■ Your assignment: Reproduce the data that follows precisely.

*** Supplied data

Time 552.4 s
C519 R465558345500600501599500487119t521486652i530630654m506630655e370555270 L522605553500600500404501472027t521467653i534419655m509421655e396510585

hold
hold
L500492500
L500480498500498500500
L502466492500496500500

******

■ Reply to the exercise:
Time 552.4 s
C519 R465558345500600501599500487119t521486652i530630654m506630655e370555270 L522605553500600500404501472027t521467653i534419655m509421655e396510585

hold
hold
L500492500
L500480498500498500500
L502466492500496500500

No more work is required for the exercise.